Department of Otolaryngology-Head and Neck Surgery and Department of Microbiology and Immunology, University of California, San Francisco, California, USA; email:
Biomedical Sciences Graduate Program, University of California, San Francisco, California, USA.
Annu Rev Biomed Data Sci. 2023 Aug 10;6:47-71. doi: 10.1146/annurev-biodatasci-020422-050255. Epub 2023 Apr 11.

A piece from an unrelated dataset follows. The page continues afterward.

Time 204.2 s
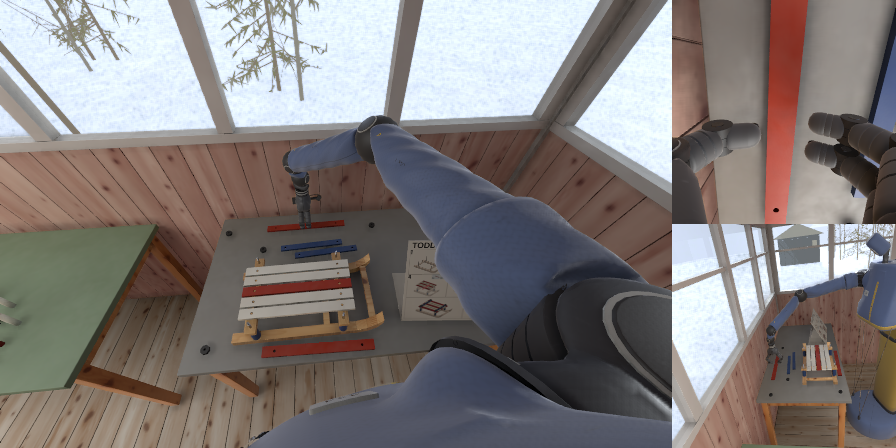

Advances in single-cell proteomics technologies have resulted in high-dimensional datasets comprising millions of cells that are capable of answering key questions about biology and disease. The advent of these technologies has prompted the development of computational tools to process and visualize the complex data. In this review, we outline the steps of single-cell and spatial proteomics analysis pipelines. In addition to describing available methods, we highlight benchmarking studies that have identified advantages and pitfalls of the currently available computational toolkits. As these technologies continue to advance, robust analysis tools should be developed in tandem to take full advantage of the potential biological insights provided by these data.
单细胞蛋白质组学技术的进步产生了包含数百万个细胞的高维数据集,这些数据集能够回答关于生物学和疾病的关键问题。这些技术的出现促使人们开发了计算工具来处理和可视化复杂的数据。在这篇综述中,我们概述了单细胞和空间蛋白质组学分析管道的步骤。除了描述可用的方法外,我们还强调了基准测试研究,这些研究确定了当前可用的计算工具包的优缺点。随着这些技术的不断进步,应该开发强大的分析工具,以充分利用这些数据提供的潜在生物学见解。